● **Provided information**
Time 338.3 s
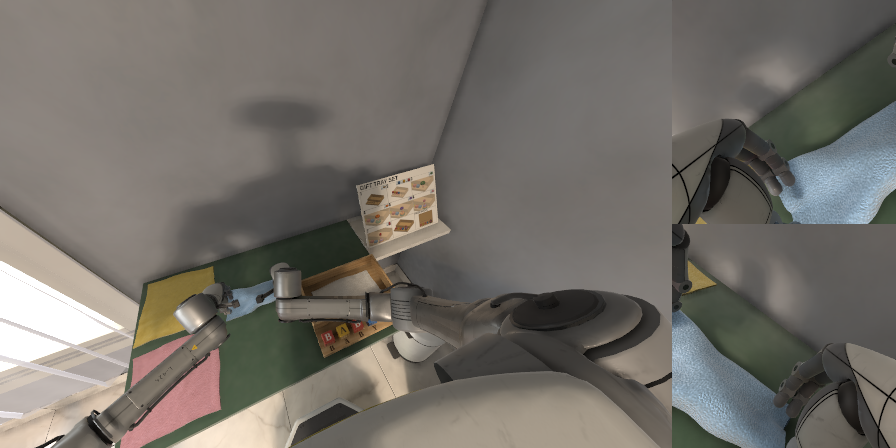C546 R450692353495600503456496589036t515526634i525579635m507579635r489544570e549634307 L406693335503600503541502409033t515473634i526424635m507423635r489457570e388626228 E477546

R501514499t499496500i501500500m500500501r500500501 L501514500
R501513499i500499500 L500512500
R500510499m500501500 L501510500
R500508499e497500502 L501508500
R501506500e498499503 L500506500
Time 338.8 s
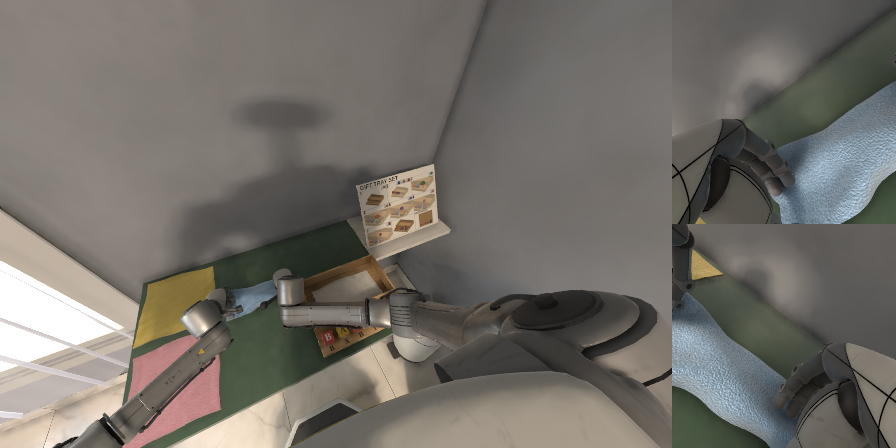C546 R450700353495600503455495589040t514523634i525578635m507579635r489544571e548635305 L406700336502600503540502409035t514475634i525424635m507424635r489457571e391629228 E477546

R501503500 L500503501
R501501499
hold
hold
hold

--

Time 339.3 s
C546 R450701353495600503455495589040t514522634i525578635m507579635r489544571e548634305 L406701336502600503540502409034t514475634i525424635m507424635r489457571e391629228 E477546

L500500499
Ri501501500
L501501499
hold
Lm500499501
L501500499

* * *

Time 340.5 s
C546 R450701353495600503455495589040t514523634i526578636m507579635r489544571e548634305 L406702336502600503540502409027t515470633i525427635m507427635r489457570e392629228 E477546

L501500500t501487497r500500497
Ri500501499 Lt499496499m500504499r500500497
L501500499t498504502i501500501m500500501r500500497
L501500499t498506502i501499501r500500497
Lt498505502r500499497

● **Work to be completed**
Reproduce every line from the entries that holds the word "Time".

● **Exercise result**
Time 338.3 s
Time 338.8 s
Time 339.3 s
Time 340.5 s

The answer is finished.